Like my other suggestions, this would be a lot of work to implement, but I can't see any fundamental problems rendering it impossible.
It seems like it could dramatically speed up compile-times, pretty much rendering it linear in the number of header files, rather than in the number of #includes.
A fast and reliable indexer. Most of the fancy features come after this.
A common tool to enforce coding standards.
Take all the common standards and allow you to turn them on/off as appropriate for your project.
Currently just a bunch of perl scrips usullay has to supstitute.
I'm pretty happy with the state of C++ tools. The only thing I can think of is a default install of Boost in VS/gcc.
Refactoring, Refactoring, Refactoring. And compilation while typing. For refactorings I am missing at least half of what most modern Java IDEs can do. While Visual Assist X goes a long way, a lot of refactoring is missing. The task of writing C++ code is still pretty much that. Writing C++ code. The more the IDE supports high level refactoring the more it becomes construction, the more mallable the structure is the easier it will be to iterate over the structure and improve it. Pick up a demo version of Intellij and see what you are missing. These are just some that I remember from a couple of years ago.
Extract interface: taken a view classes with a common interface, move the common functions into an interface class (for C++ this would be an abstract base class) and derive the designated functions as abstract
Better extract method: mark a section of code and have the ide write a function that executes that code, constructing the correct parameters and return values
Know the type of each of the symbols that you are working with so that not only command completion can be correct for derived values e.g. symbol->... but also only offer functions that return the type that can be used in the current expression e.g. for
UiButton button = window->...
At the ... only insert functions that actually return a UiButton.
A tool all on it's own: Naming Conventions.
Intelligent Intellisense/Code Completion even for template-heavy code.
When you're inside a function template, of course the compiler can't say anything for sure about the template parameter (at least not without Concepts), but it should be able to make a lot of guesses and estimates. Depending on how the type is used in the function, it should be able to narrow the possible types down, in effect a kind of conservative ad-hoc Concepts. If one line in the function calls .Foo() on a template type, obviously a Foo member method must exist, and Intellisense should suggest it in the rest of the function as well.
It could even look at where the function is invoked from, and use that to determine at least one valid template parameter type, and simply offer Intellisense inside the function based on that.

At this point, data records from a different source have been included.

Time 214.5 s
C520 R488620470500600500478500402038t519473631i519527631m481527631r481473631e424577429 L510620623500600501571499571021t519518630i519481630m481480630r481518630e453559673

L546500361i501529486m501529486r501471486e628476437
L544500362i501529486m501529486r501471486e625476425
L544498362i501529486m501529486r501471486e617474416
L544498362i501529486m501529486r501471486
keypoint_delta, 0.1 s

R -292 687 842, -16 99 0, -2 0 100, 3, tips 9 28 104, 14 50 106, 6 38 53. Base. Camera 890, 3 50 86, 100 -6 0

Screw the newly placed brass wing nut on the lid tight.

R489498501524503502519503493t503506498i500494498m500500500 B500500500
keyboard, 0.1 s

If the function is called with a int as a template parameter, then obviously, use of int must be valid, and so the IDE could use that as a "sample type" inside the function and offer Intellisense suggestions based on that.
JavaScript just got Intellisense support in VS, which had to overcome a lot of similar problems, so it can be done. Of course, with C++'s level of complexity, it'd be a ridiculous amount of work. But it'd be a nice feature.